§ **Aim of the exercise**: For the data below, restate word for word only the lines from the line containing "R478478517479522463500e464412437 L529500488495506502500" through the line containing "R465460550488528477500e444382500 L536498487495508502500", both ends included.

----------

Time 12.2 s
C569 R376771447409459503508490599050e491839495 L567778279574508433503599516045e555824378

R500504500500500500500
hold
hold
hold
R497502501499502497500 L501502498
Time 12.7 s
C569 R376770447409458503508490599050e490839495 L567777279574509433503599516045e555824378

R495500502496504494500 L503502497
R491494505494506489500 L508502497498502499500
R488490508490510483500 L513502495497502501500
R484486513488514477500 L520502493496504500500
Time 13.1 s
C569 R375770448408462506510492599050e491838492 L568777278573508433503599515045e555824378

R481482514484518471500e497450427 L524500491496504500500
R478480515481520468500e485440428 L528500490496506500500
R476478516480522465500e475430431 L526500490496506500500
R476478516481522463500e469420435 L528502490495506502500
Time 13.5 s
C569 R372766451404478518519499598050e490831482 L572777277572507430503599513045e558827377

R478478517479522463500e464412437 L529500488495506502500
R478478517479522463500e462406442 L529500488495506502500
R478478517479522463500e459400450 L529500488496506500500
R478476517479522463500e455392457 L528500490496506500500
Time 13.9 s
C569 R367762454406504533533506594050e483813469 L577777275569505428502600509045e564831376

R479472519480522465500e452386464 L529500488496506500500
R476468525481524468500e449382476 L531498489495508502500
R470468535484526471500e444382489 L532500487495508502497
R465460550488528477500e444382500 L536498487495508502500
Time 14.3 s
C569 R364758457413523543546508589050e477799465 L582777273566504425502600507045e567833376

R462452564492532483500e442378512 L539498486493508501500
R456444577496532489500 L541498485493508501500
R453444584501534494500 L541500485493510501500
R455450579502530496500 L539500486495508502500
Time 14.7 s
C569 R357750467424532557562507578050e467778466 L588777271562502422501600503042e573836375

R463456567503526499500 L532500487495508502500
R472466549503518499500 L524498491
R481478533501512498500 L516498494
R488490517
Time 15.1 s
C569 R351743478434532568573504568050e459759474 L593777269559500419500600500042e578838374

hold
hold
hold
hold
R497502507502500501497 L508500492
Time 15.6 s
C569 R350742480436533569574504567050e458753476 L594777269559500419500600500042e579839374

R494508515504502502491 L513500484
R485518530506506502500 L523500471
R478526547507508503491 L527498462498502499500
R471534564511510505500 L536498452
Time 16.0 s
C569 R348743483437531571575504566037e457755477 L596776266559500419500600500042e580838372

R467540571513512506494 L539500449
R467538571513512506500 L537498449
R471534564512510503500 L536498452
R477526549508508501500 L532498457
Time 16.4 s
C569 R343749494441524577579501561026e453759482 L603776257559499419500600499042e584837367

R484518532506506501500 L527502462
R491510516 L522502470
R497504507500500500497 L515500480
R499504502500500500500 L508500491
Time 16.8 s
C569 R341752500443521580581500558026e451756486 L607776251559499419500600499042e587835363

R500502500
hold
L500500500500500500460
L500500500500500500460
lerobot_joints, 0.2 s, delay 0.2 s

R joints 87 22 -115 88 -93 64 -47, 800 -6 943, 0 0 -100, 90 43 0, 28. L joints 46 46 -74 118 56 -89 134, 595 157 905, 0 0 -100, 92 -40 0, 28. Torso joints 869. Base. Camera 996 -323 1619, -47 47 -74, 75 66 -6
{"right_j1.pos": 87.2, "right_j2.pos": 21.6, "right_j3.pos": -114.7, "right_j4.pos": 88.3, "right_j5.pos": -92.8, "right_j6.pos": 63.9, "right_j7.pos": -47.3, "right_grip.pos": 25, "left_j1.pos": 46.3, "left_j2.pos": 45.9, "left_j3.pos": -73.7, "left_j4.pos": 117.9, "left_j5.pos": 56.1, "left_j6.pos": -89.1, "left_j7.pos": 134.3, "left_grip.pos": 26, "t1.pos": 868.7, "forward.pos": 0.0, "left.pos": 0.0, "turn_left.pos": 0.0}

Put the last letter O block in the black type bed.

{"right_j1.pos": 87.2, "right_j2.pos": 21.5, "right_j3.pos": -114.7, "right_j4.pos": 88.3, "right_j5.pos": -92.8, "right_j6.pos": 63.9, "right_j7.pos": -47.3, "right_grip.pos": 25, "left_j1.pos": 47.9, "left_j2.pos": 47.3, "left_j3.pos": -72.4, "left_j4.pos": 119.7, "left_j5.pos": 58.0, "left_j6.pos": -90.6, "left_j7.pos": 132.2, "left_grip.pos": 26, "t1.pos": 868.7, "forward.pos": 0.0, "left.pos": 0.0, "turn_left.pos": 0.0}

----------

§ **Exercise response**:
R478478517479522463500e464412437 L529500488495506502500
R478478517479522463500e462406442 L529500488495506502500
R478478517479522463500e459400450 L529500488496506500500
R478476517479522463500e455392457 L528500490496506500500
Time 13.9 s
C569 R367762454406504533533506594050e483813469 L577777275569505428502600509045e564831376

R479472519480522465500e452386464 L529500488496506500500
R476468525481524468500e449382476 L531498489495508502500
R470468535484526471500e444382489 L532500487495508502497
R465460550488528477500e444382500 L536498487495508502500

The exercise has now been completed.